= Virtual surround =

Systems designed to simulate surround sound using fewer loudspeakers

Virtual surround is an audio system that attempts to create the perception that there are many more sources of sound than are actually present. In order to achieve this, it is necessary to devise some means of tricking the human auditory system into thinking that a sound is coming from somewhere that it is not. Most recent examples of such systems are designed to simulate the true (physical) surround sound experience using one, two or three loudspeakers. Such systems are popular among consumers who want to enjoy the experience of surround sound without the large number of speakers that are traditionally required to do so.

==Types==
A virtual surround system must provide a means for 2-dimensional imaging of sound, using some properties of the human auditory system. The way that the auditory system localises a sound source is a topic that is studied in the field of psychoacoustics. Thus, virtual surround systems use knowledge of psychoacoustics to "trick" the listener. There are several ways in which this has been attempted.

===Using HRTFs===
Some methods use knowledge of head-related transfer function (HRTF). With an appropriate HRTF, the signals required at the eardrums for the listener to perceive sound from any direction can be calculated. These signals are then recreated at the eardrum using either headphones or a crosstalk calculation method. The disadvantage of this approach is that it is very difficult to get these systems to work for more than one listener at a time.

===Using reflections===
Some virtual surround systems work by directing a strong beam of sound to reflect off the walls of a room so that the listener hears the reflection at a higher level than the sound directly from the loudspeaker. One example of this technology is a commercially available Digital Sound Projector by Cambridge Mechatronics (formerly 1 Ltd). It employs 40 micro drivers and 2 woofers as well as projection technology to control the direction of the sound. The micro drivers' sound is focused into groups of "beams" that reflect off the room's walls. The center channel's sound is projected directly to the listening position. Another example is S-Logic marketed by the German headphones manufacturer Ultrasone. With this technology (which may also be considered a hybrid of HRTF and reflection-based methods), decentralized transducer positioning is used to spread sound over the outer ear in an attempt to mimic sound heard over speakers.

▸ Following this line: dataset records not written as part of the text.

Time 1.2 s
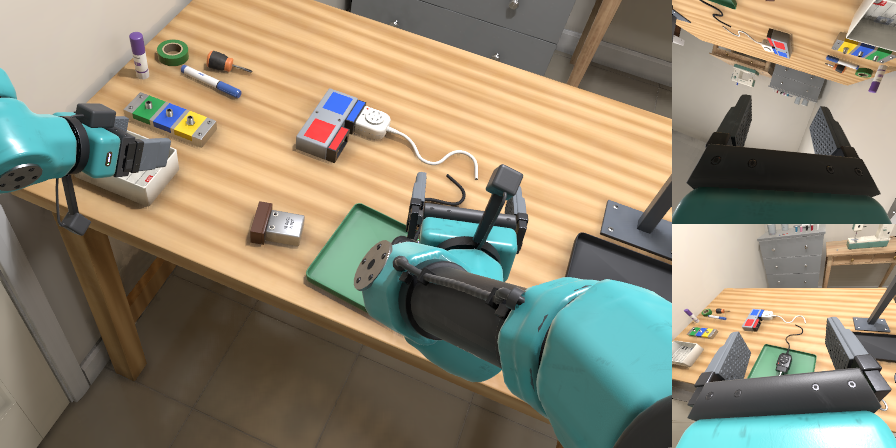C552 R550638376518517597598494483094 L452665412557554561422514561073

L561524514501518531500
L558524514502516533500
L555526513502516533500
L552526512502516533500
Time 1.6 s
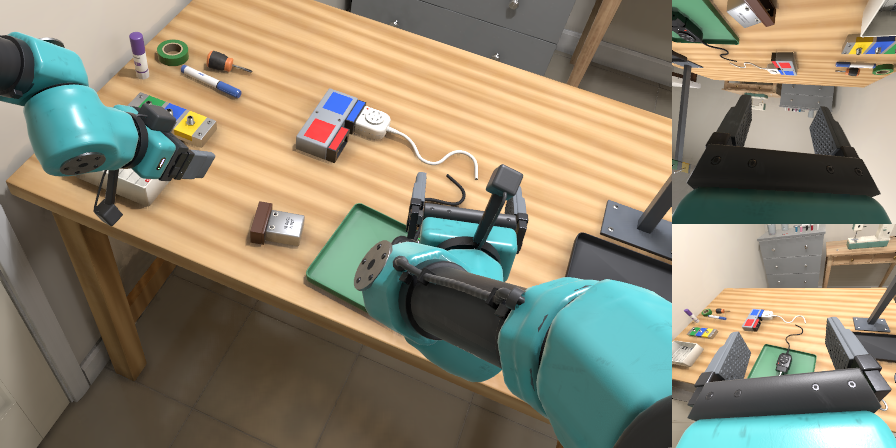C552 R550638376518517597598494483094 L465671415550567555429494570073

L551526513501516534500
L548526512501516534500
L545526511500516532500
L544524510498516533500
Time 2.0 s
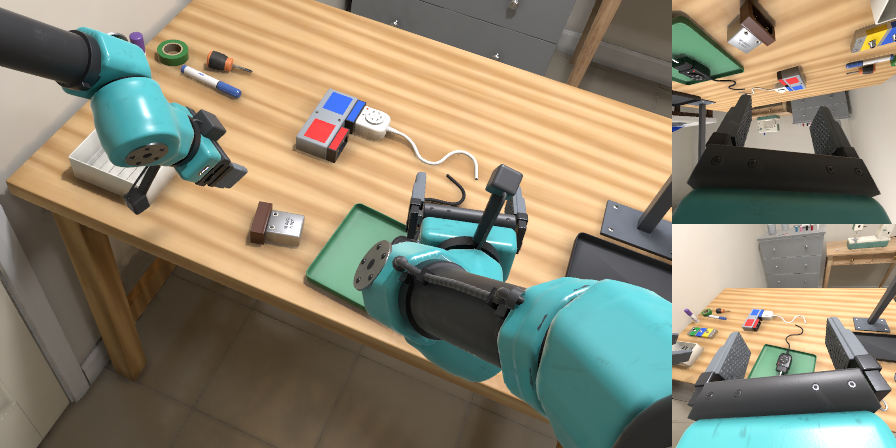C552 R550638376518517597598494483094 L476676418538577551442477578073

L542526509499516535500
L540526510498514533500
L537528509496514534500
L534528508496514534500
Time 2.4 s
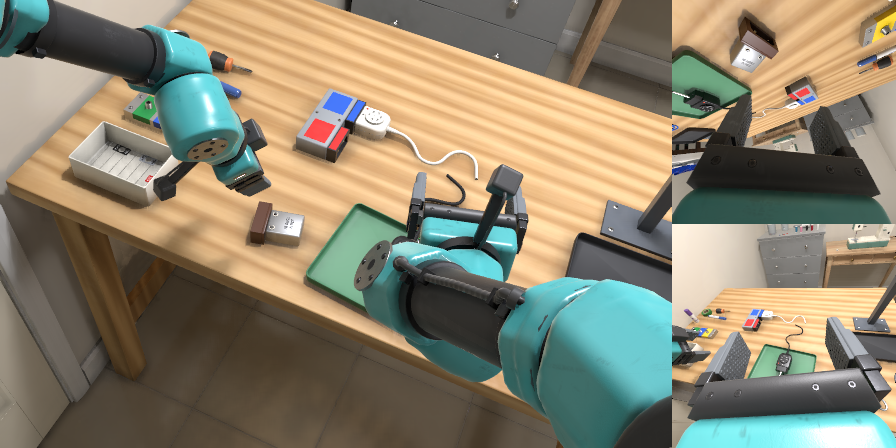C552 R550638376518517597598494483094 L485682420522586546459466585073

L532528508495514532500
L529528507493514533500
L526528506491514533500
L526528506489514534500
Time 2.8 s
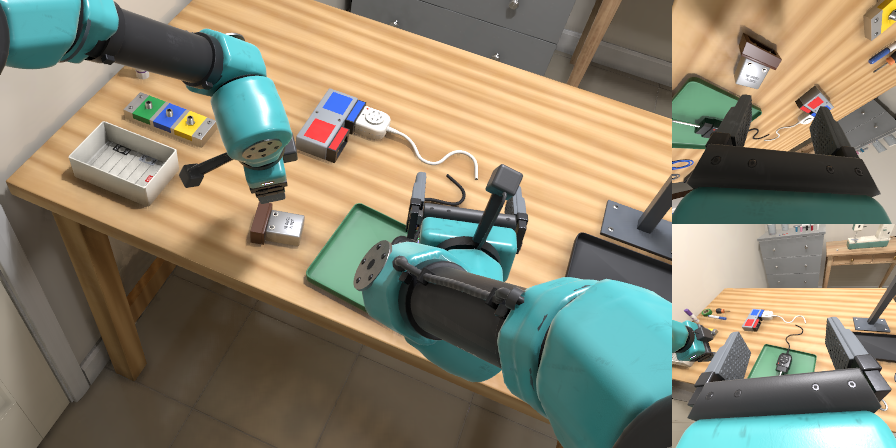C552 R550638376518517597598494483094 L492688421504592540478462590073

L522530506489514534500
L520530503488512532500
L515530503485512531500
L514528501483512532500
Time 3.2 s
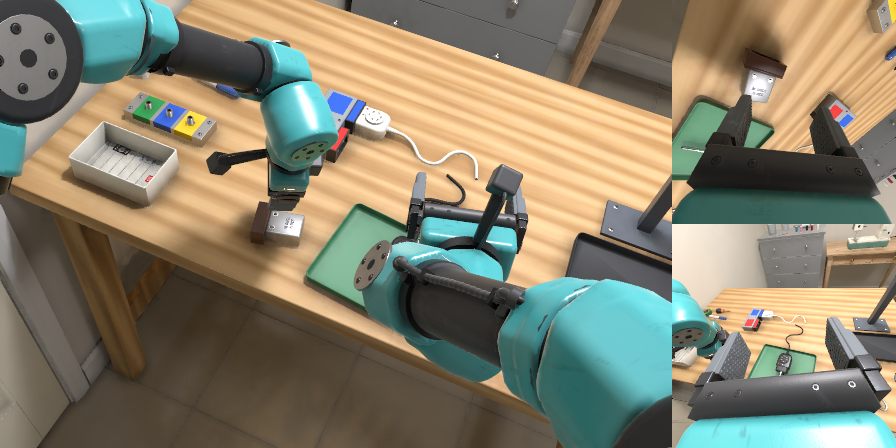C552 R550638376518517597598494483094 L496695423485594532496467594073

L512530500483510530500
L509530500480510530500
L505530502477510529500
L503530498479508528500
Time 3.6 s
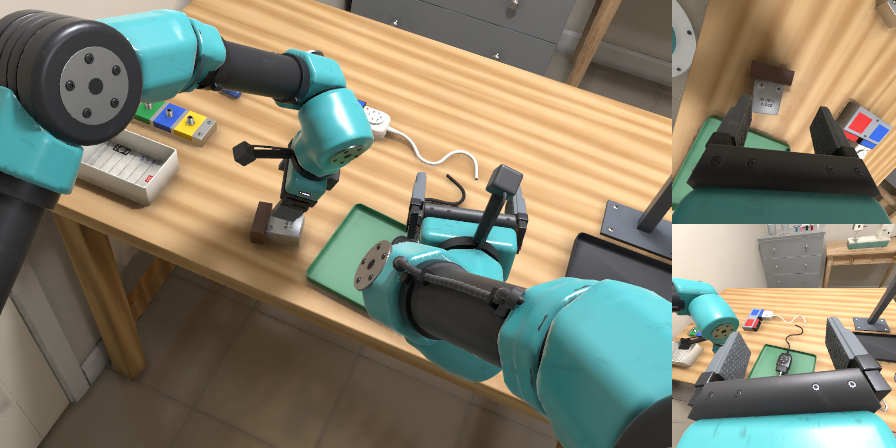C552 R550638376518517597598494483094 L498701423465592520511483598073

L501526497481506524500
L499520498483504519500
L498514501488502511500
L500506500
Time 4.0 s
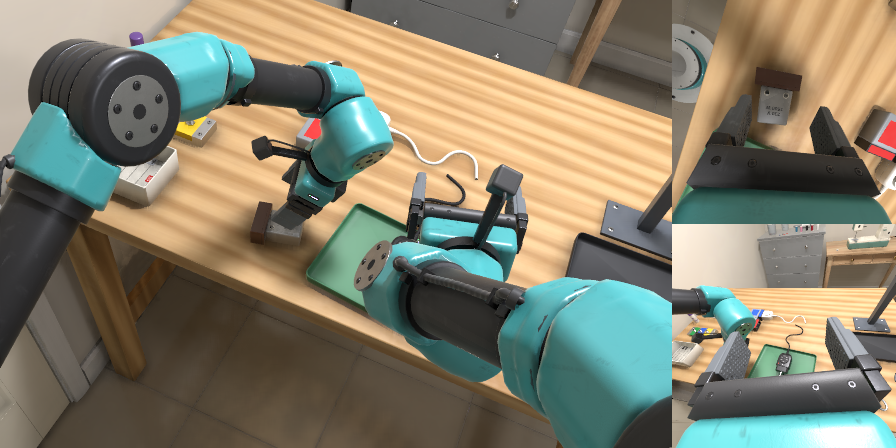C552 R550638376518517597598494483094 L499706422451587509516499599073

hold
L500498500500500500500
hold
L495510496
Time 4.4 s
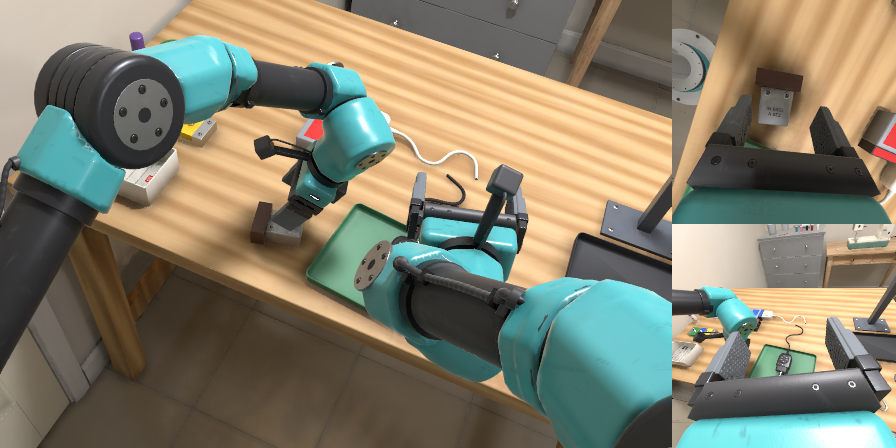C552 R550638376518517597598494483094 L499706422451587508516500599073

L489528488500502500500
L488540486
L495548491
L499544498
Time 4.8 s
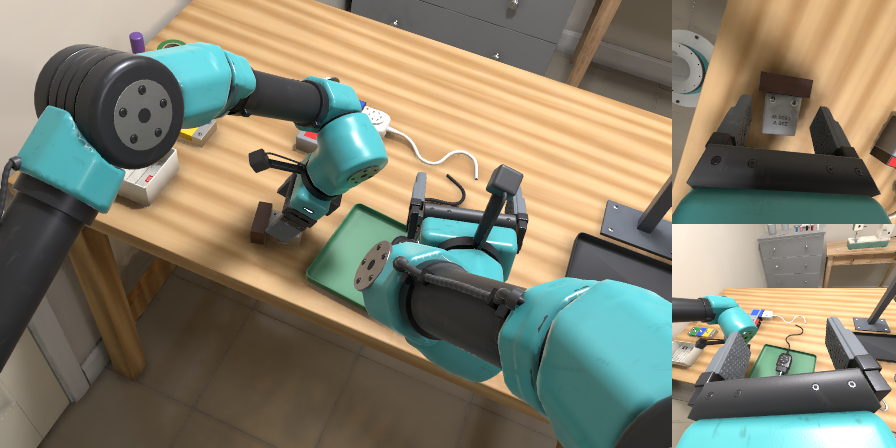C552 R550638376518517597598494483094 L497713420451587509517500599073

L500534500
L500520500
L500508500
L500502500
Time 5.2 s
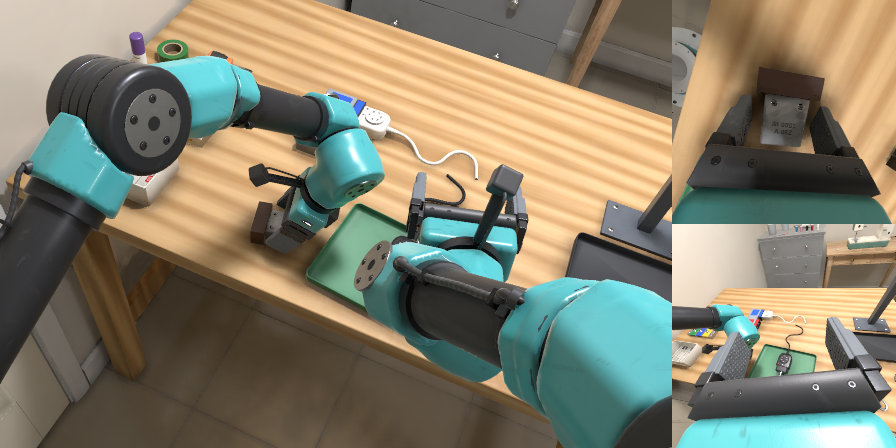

For virtual surround to be effective, the room should be both physically symmetrical about the perpendicular to the line between the speakers, and the absorbing characteristics of the left and right walls. An absorptive piece of furniture close to one speaker, and not matched on the other side, will cause the sound field to shift to the "live" side of the room. The resulting "sound stage" is affected by asymmetry.

===Creating a diffuse source===
Perception of direction is greatly affected by the relative time that a sound arrives at each ear and any difference in the amplitude of a sound at each ear. It is possible to create a sound source having an output characteristic which is rapidly varying with direction and frequency of signal. These kinds of sources create sound fields that are rapidly variable around the listener's room. These are often referred to as diffuse sources, this is because their output resembles a diffuse sound field — a sound field where soundwaves are traveling in all directions with equal probability. In a diffuse field the sound at each of a listener's ears is so completely different that it is impossible for the brain to work out where the sound has come from. A diffuse source located in front of the listener will be hard to localize and can be used to carry the surround signals.